La lettre de Rigoberta Menchú
Rigoberta Menchú
Lettre publiée dans le journal La República, Montevideo, le 3 décembre 1999

Guatemala, le 22 de novembre1999

Dr. Julio María Sanguinetti
Présidente de la République Orientale de l'Uruguay
Son bureau.

Votre Excellence monsieur le Président,

Je suis indigéne gautémaltèque, je suis née à Chimet, Quiché, un petit village de l'altiplano. Pendant plus de deux décennies, j'ai dédié ma vie à la défense des droits de l'homme, en particulier des peuples indigènes de mon pays et du monde.

Comme des centaines de guatémaltèques, j'ai été victime des ennemis de la vie et de la liberté. Je suis Prix Nobel de la Paix. J'ai reçu cette récompense en 1992. J'ai assumé cette distinction comme un compromis pour continuer la lutte en faveur des droits de l'homme et les causes des opprimés et des déshérités.

Mais ce n'est pas là la raison pour laquelle j'ose m'adresser à vous en votre qualité de Président d'un pays de notre Amérique qui a connu les horreurs des dictatures.
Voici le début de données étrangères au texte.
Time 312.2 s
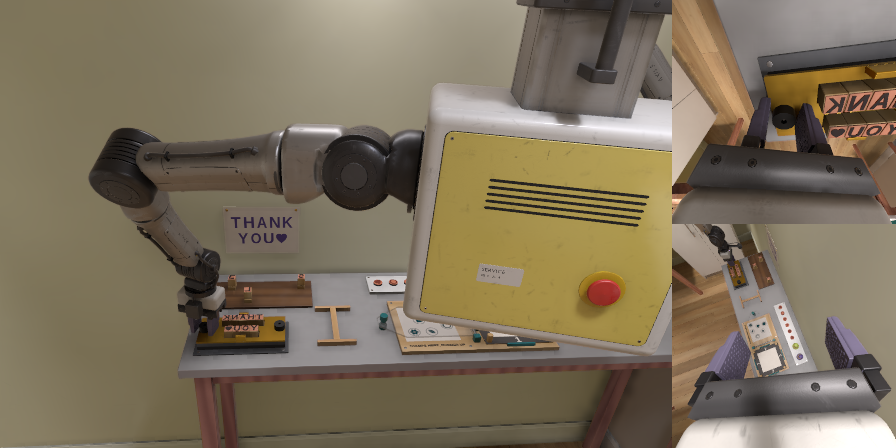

Ce qui me pousse à le faire, c'est qu'un homme que, je dois l'avouer, je ne connais pas encore, et qui recherche son petit-fils ou sa petite-fille né en captivité depuis 23 ans. Cet enfant est le fils ou la fille d'une femme argentine enlevée en août 1976 par un commando argentin qui l'a emmenée au camp clandestin de détention Automotores Orletti, et transférée par des militaires uruguayens la deuxième semaine d'octobre de cette année-là au local de la Divions III du Service d'Information de la Défense à Montevideo, avec les enfants Anatole Julien Grisoñas, âgé de 4 ans, et de sa sœur Victoria de 18 mois, fils d'Uruguayens disparus en Argentine.
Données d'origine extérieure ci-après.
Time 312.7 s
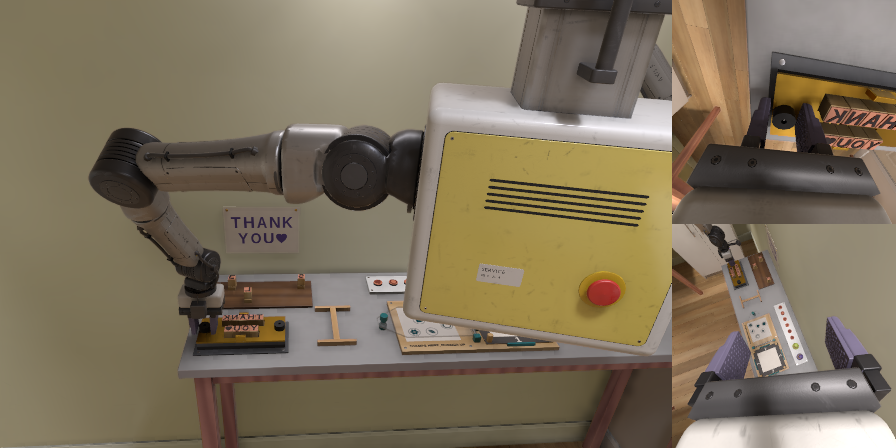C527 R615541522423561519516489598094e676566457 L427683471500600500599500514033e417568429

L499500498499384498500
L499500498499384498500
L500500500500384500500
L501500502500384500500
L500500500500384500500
Je vous parle de Juan Gelman, le grand poète argentine qui vit aujourd'hui pa Mexico, et qui avec sa femme, subit l'angoisse que signifie rechercher le fils ou la fille de son fils assassiné en octobre 1976.

Monsieur le Président, la disparition d'enfants nés en captivité ou non, est l'un des pires crimes que connaît l'humanité.

L'Amérique Latine a subi des milliers de ces faits qui nous font douter de l'humanité qui, comme on le suppose, nous distingue des autres créatures du monde animal.

Monsieur le Président: la cause de Juan Gelman est la cause de milliers d'hommes et de femmes de notre Amérique, c'est aussi ma cause.

Comment pouvons-nous, monsieur le Président, soigner les blessures ouvertes comme conséquences de l'intolérance et de l'autoritarisme?

Comment pouvons-nous nous réconcilier si nous ne savons pas où se trouvent nos être chéris, quand nous sommes certains qu'ils sont vivants et qu'ils ont été arrachés à leurs parents, victimes des pratiques des disparitions forcées et involontaires qui ont envahi notre Amérique dans les années 70 et 80?

Monsieur le Président, la demande de Juan Gelman n'est pas un acte de vengeance.

Il ne vous demande pas le jugement de ceux qui ont enlevé sa belle-fille Claudia María Irureta Goyena de Gelman à qui ils ont arraché le fils ou la fille né en captivité, responsables dont il vous a lui-même fourni les noms. Il vous demande simplement de l'aider à les retrouver.

Monsieur le Président, je vous écris en ma condition de femme indigène guatémaltèque qui fait sienne la cause de Juan Gelman. J'écris à l'homme qui en sa qualité de Président, peut faire beaucoup pour guérir les blessures que portent en eux Juan Gelman et son épouse depuis 23 ans.

Je sais que je vous demande beaucoup, puisqu'aujourd'hui, monsieur le Président, les causes les plus justes continuent d'être les plus impossibles, parce que souvent, la meilleure volonté des hommes et des femmes qui occupent des positions comme la vôtre n'est pas suffisante pour faire justice.

C'est pour cette raison que je sais que je vous demande beaucoup. Mais les aspirations à la justice, les désirs de faire justice sont des raisons suffisantes pour que vous, monsieur le Président, vous aidiez Juan Gelman et son épouse à retrouver leur petit-fils ou petite-fille et à savoir quel a été le sort de leur belle-fille Claudia García de Gelman.

Monsieur le Président, si nous autres, hommes et femmes qui, comme vous, se sont compromis avec la justice et la démocratie, ne faisons pas ce que nous avons l'obligation de faire, les bourreauz d'hier seront certainement nos bourreaux de demain.

Monsieur le Président, contribuons à sauvegarder l'humanisme que la barbarie nous a arraché. AIDEZ JUAN GELMAN ET SON EPOUSE DANS LEUR CAUSE QUI EST CELLE DE TOUS!